1. Mortgage is Related to Death
The word mortgage stems from the Old French word ”morgage,” or “mort gaige,” which means “dead pledge.” Your mortgage dies once you pay it off or fail to make payments.
2. The First Use of the Word Had Nothing to Do With Housing
The earliest use of the word mortgage (spelled morgage) was in the poem Confessio Amantis, which was written in the 1300s. In that poem, the word was used to describe marriage, not a home loan.
3. The American Mortgage Has Changed Over Time
Thirty-year mortgages are a relatively new thing. In the time before the Great Depression, mortgages had short maturity times and usually required a very high down payment, according to “The American Mortgage in Historical and International Context.” Pre-Depression mortgages featured variable interest rates and were usually renegotiated on a yearly basis.
4. Plenty of People Are Clueless About Mortgages
According to CNN Money, more than a third of people surveyed had no idea what “annual percentage rate” meant and more than a third thought that lenders were required to charge the same fees to each customer. The truth is that your lender can charge you whatever it wants for your credit check and appraisal. That’s why I recommend shopping around when looking for a mortgage.
5. 30-Year Fixed Rates are the Lowest They’ve Been
While interest rates are expected to climb this year, they are still at an all-time low. When fixed-rate mortgages were first offered in 1971, rates were around 7.5 percent, according to Freddie Mac. Around 1980, they jumped to nearly 20 percent. Today, they’re just under 5 percent.
6. A Red Door Means Mortgage-Free
Some mortgage facts are just plain fun. For example, in Scotland, people paint the front door of their house red once they’ve finally paid off the mortgage.
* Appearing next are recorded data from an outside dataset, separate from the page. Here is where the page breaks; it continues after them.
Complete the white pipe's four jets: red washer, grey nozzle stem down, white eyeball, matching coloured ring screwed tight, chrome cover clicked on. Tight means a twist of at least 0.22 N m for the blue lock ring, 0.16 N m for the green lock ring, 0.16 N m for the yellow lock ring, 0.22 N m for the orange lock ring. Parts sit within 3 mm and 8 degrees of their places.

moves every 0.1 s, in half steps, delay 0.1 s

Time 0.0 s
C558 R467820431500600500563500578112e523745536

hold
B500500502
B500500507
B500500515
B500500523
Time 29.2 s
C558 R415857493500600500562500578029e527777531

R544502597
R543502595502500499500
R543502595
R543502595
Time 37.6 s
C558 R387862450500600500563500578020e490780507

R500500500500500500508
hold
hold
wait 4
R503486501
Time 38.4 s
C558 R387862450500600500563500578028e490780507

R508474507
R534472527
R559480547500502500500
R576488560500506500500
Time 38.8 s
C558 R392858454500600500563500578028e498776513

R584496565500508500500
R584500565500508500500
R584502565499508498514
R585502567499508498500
You might want to invest in a bucket of red paint for when that day comes.
7. There’s a Lot of Mortgage Debt
The total mortgage debt outstanding at the end of the third quarter of 2013 was more than $13 trillion, according to the Federal Reserve. The type of property with the most mortgage debt in 2013 was one-to-four-family residences.
8. There Are Fewer First-Time Buyers
Usually, first-time buyers make up 40 percent of the housing market. But recently, that number’s been lower. In 2013, 38 percent of buyers were buying for the first time, according to the National Association of Realtors (NAR).
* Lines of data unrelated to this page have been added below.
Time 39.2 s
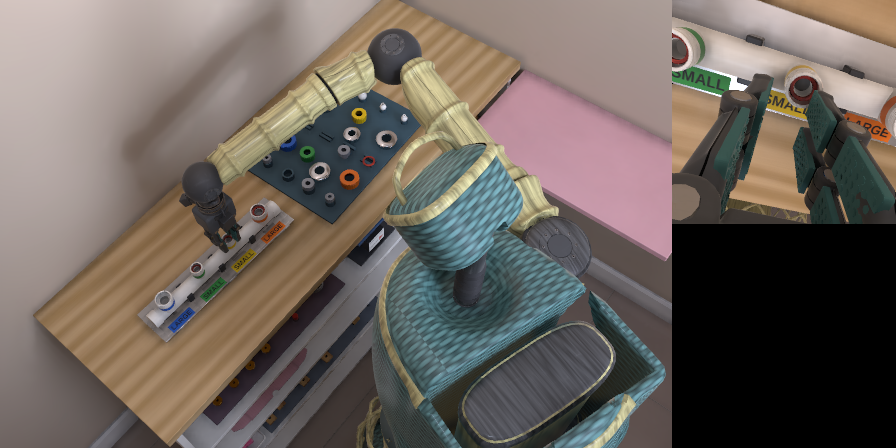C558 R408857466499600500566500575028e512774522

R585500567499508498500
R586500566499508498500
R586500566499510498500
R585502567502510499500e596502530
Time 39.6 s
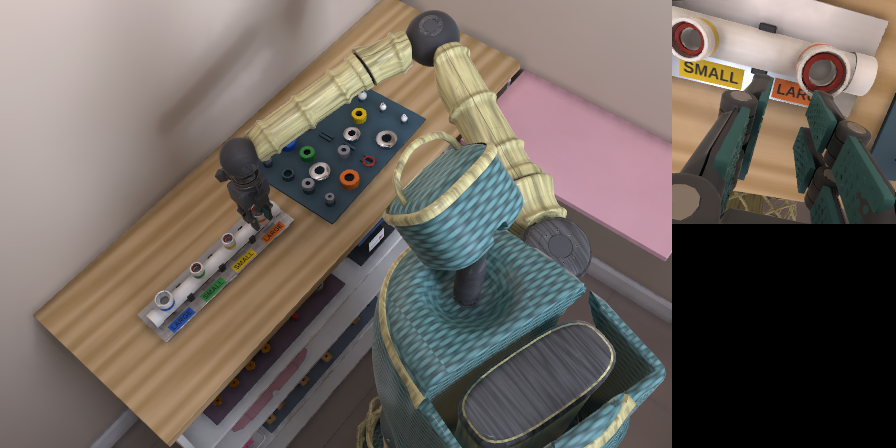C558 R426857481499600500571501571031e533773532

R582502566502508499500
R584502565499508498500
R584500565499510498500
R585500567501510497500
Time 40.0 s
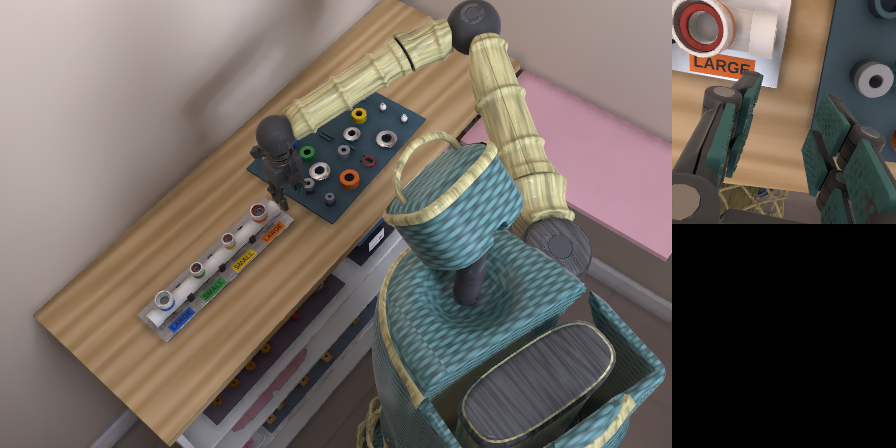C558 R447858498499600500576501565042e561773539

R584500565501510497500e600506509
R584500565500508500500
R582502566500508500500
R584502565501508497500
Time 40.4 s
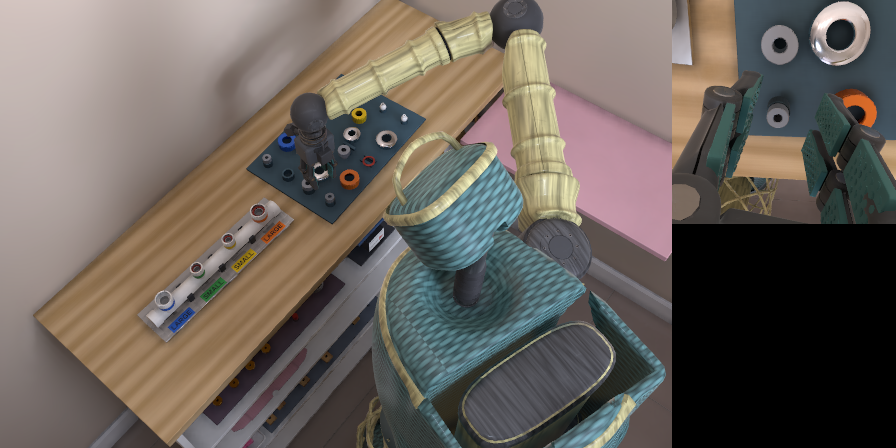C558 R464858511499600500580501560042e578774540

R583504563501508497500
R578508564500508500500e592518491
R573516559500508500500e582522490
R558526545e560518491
9. Mortgages Are Pretty Common
According to NAR, 88 percent of buyers take out a mortgage to pay for their home. Most buyers financed 90 percent of the cost of the home, meaning they paid a down payment of 10 percent.
10. Skipping Down Payments Is Still Possible But Not As Common
The number of people who financed a home without a down payment peaked in 2007 for first-time buyers, just before the housing crisis. The number peaked in 2009, at 16 percent, for all buyers. Today, about 12 percent of all buyers don’t put any money down, which might be surprising to some.
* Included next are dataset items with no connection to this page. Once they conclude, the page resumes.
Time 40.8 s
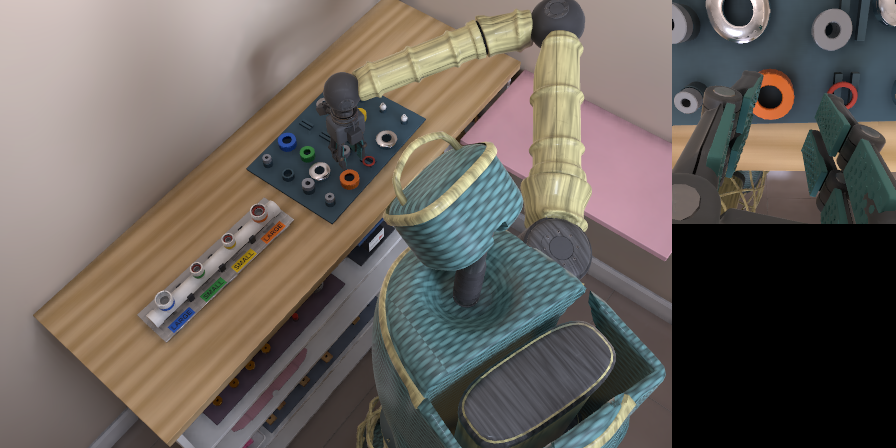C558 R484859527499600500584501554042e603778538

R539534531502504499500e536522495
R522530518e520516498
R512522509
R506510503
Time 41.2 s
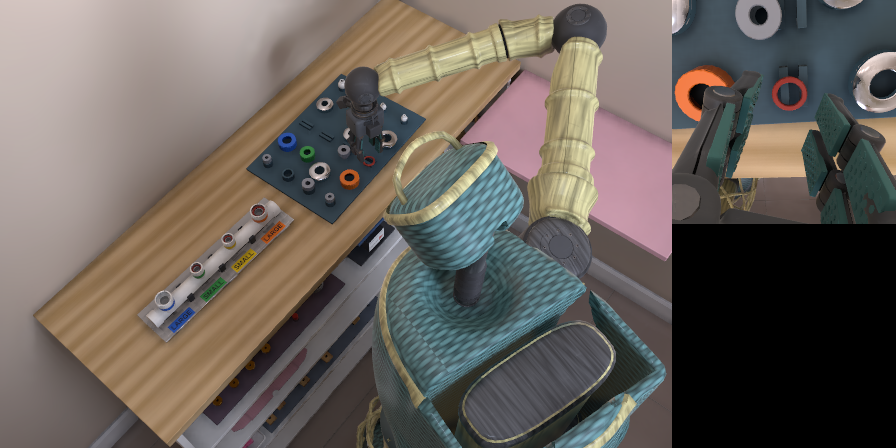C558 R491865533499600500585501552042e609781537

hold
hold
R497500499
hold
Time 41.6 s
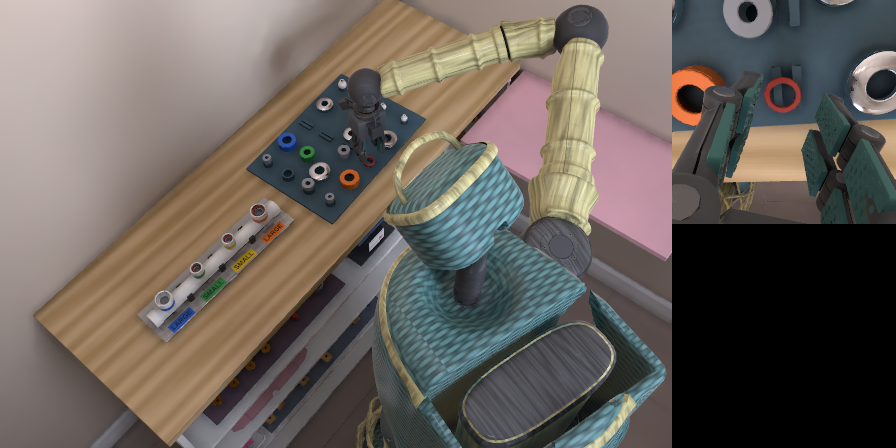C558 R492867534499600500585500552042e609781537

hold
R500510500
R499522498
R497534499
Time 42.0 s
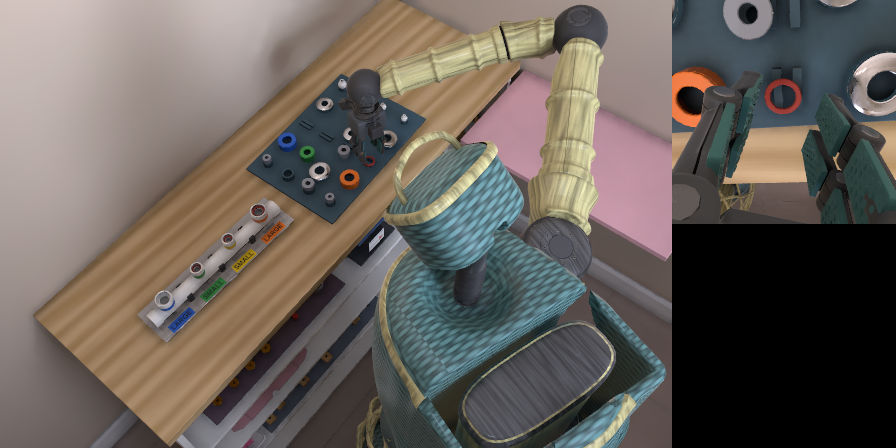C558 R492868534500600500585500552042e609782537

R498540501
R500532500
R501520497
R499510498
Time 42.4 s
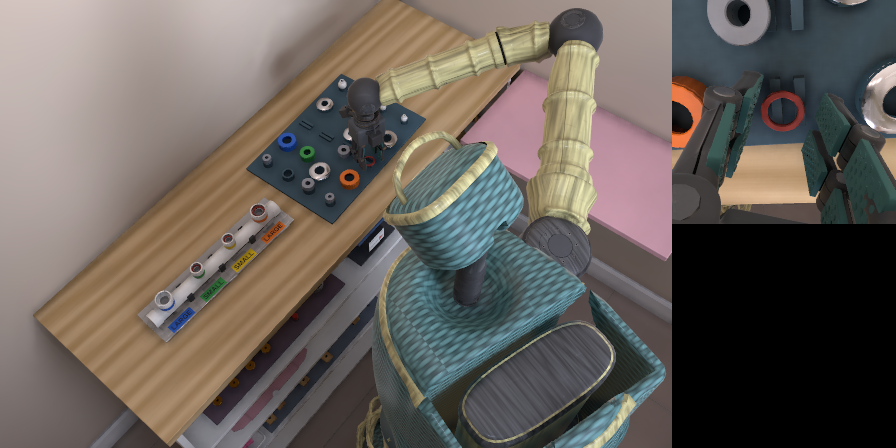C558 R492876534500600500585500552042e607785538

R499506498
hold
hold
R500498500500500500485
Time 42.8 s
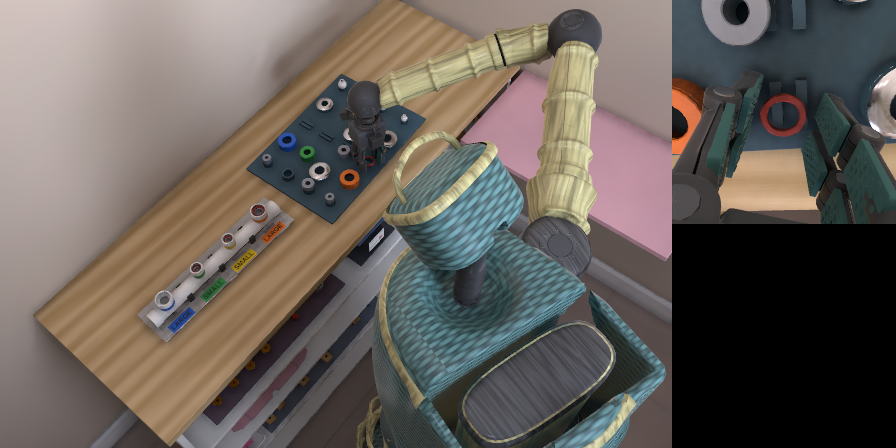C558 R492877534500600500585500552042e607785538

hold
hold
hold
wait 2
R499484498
11. The History of Freddie and Fannie
Fannie Mae dates back to 1938 and was created by President Franklin Roosevelt to free up money for lenders, according to Time. Freddie Mac was created in 1970, just after Fannie Mae became a publicly traded company. I don’t think the government ever anticipated the two organizations becoming as large as they are now. Today, Freddie and Fannie combined own or guarantee about half of the mortgages in the country.
12. In Some Countries, a Mortgage Can Be More Than the Home’s Value
In the U.S., the maximum value of a mortgage is typically 97 percent of the home’s value, though as I mentioned, you can get a mortgage for 100 percent of the value of the house. In the Netherlands, a borrower can take out a loan for as much as 115 percent of the home’s value, while in the U.K., people can borrow up to 110 percent of the value.
13. France Is a Friendly Place for Mortgages
Mortgages aren’t as common in France as they are in other countries. French mortgages make up just 25 percent of the country’s gross domestic product, for example. But most mortgages there come with a fixed rate and no pre-payment penalty.
14. The Mortgage Interest Deduction Has a Long History
When the idea of an income tax was first created in 1894, all types of interest were deductible. Things started to change in the 1970s when credit cards became much more common. In 1986, mortgage interest became one of the few types of interest you can deduct from your taxes. People debate whether the deduction is any good, as only about 50 percent of all homeowners take it, according to the New York Times.